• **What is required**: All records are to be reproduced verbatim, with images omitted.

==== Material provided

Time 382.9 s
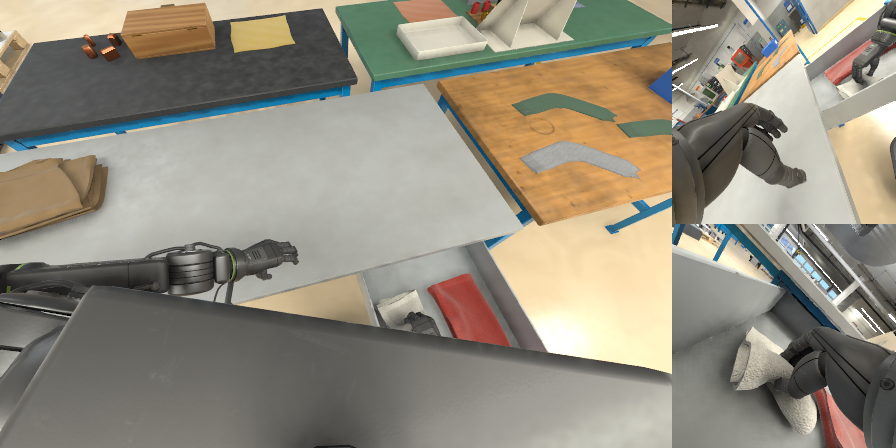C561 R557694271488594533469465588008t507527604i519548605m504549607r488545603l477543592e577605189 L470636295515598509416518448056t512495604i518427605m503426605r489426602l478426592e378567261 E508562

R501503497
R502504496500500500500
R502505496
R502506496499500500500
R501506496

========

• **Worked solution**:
Time 382.9 s
C561 R557694271488594533469465588008t507527604i519548605m504549607r488545603l477543592e577605189 L470636295515598509416518448056t512495604i518427605m503426605r489426602l478426592e378567261 E508562

R501503497
R502504496500500500500
R502505496
R502506496499500500500
R501506496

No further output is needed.